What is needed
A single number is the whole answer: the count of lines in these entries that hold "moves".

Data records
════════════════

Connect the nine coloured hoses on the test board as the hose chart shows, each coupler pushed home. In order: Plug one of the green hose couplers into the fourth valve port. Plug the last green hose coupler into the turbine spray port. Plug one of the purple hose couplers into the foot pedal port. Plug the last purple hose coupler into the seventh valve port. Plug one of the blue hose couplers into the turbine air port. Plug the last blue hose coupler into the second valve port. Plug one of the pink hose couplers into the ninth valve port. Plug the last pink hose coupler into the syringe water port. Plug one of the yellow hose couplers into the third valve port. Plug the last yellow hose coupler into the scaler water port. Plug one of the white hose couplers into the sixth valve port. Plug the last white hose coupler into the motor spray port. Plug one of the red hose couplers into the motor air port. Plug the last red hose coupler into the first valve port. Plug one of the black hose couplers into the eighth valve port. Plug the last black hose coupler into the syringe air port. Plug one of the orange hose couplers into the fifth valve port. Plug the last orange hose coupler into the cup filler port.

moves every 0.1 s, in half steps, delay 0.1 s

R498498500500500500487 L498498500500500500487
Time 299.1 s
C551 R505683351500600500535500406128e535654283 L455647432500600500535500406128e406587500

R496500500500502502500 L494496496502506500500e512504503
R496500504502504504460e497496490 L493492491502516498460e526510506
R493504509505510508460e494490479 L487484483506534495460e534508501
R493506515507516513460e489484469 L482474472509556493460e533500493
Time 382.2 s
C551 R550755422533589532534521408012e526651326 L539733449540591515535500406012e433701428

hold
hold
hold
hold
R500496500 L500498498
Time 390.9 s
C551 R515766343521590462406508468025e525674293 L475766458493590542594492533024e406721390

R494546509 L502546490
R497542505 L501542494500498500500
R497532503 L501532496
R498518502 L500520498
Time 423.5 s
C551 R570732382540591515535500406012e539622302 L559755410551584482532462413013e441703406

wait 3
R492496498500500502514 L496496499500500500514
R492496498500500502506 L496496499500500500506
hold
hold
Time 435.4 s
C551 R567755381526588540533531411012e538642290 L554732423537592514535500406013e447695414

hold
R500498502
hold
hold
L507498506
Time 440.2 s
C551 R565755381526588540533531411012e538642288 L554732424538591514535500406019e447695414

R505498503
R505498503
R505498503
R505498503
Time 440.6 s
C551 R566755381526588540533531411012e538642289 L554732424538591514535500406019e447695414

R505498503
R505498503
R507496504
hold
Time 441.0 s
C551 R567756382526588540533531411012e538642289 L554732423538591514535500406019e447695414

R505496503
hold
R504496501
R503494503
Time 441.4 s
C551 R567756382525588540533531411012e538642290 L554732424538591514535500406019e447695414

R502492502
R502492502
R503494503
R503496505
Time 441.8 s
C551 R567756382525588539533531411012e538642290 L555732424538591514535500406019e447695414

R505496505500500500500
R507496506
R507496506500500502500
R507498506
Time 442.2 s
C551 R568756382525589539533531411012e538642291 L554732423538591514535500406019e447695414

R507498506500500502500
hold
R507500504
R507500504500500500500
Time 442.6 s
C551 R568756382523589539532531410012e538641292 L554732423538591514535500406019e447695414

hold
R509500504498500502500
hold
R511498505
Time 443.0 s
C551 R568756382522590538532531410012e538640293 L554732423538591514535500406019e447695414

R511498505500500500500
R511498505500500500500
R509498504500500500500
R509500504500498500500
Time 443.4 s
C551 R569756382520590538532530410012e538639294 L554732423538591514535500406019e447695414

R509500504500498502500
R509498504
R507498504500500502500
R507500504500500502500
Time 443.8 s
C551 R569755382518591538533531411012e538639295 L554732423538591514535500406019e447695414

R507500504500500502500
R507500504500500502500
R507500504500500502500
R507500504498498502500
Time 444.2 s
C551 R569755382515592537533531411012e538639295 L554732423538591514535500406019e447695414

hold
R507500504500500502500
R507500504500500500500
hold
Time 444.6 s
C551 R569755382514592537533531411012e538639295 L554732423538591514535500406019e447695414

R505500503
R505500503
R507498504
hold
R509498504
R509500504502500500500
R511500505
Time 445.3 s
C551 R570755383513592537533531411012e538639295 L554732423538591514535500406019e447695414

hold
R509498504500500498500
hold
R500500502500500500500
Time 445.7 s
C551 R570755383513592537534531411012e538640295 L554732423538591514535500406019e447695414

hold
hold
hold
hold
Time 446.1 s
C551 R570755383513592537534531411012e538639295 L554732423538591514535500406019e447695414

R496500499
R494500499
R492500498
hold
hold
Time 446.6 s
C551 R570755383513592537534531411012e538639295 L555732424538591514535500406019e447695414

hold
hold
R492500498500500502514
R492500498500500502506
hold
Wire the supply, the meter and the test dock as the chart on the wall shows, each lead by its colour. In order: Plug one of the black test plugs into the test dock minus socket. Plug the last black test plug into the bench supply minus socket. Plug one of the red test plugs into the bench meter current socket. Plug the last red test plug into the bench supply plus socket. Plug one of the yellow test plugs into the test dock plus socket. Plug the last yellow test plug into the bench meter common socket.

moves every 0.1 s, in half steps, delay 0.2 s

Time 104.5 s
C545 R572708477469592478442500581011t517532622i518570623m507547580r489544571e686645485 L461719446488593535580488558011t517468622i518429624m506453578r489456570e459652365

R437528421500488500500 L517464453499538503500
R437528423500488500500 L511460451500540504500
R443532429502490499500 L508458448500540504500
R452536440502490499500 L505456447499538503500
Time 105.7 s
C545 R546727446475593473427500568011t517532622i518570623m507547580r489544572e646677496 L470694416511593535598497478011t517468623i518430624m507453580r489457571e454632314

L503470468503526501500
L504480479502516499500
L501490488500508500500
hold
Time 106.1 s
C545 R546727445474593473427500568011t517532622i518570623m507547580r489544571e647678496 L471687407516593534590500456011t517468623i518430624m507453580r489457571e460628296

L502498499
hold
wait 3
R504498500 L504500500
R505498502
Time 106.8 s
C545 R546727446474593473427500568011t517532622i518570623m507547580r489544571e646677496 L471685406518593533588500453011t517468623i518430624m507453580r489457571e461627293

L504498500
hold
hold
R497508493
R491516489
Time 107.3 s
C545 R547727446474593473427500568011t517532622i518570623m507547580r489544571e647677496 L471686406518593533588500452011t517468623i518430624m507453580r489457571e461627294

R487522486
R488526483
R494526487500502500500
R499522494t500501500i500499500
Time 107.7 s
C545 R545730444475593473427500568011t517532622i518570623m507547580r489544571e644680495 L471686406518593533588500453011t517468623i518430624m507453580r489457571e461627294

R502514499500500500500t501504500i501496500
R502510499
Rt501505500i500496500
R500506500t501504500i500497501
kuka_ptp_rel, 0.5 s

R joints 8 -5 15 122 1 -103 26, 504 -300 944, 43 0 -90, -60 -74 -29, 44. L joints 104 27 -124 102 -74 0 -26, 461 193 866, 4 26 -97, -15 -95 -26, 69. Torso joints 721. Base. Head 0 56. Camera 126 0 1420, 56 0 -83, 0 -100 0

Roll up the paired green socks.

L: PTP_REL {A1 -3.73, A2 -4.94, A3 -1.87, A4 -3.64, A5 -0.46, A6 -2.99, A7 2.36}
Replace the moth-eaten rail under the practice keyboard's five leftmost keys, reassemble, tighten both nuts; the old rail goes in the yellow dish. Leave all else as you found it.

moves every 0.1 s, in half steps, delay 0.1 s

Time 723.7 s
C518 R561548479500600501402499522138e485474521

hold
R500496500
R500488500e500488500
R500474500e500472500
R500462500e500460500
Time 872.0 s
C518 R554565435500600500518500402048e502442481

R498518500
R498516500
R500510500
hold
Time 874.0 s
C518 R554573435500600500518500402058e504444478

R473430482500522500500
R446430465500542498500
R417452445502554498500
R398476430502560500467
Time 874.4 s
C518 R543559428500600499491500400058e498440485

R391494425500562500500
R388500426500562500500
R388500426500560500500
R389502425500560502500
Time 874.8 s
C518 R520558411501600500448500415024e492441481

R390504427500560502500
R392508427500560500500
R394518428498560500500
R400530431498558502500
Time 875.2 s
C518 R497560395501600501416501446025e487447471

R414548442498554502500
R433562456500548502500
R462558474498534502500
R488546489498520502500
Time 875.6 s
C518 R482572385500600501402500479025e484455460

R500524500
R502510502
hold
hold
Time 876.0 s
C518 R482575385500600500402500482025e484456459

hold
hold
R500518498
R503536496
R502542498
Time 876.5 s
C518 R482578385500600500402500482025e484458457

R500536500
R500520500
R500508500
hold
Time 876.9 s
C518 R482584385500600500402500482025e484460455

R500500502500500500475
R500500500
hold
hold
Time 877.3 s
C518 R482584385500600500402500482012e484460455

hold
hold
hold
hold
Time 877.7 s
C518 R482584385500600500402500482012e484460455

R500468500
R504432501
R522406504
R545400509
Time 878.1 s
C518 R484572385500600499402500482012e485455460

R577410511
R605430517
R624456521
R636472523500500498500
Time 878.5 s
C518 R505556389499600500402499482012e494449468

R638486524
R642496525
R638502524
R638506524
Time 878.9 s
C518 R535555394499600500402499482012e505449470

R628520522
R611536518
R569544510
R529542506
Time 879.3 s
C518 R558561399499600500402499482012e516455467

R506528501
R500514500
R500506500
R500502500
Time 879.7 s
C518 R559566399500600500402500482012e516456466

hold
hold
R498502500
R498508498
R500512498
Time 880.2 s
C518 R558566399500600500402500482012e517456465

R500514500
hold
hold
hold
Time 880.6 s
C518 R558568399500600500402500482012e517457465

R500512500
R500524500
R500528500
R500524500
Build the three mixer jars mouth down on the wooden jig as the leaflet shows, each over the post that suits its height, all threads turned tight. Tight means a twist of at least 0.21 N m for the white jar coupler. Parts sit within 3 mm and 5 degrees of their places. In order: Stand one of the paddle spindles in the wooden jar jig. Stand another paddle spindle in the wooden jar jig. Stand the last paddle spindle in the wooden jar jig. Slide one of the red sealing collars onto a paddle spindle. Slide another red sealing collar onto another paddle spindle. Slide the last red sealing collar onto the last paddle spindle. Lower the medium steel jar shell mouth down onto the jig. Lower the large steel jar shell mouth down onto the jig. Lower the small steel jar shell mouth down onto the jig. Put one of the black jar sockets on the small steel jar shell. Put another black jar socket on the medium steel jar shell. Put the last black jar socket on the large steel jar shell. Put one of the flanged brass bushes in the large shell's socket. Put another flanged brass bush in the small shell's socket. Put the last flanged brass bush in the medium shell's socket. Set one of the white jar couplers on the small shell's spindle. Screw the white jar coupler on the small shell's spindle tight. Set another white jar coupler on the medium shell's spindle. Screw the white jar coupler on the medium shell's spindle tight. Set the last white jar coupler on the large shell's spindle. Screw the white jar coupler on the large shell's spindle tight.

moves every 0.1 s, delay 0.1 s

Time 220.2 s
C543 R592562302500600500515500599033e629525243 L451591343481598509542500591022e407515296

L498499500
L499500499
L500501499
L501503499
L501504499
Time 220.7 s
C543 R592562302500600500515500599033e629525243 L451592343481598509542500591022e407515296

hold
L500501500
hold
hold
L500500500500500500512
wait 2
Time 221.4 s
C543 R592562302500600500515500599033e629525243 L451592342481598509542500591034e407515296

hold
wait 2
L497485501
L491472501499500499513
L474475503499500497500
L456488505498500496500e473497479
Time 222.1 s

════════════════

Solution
4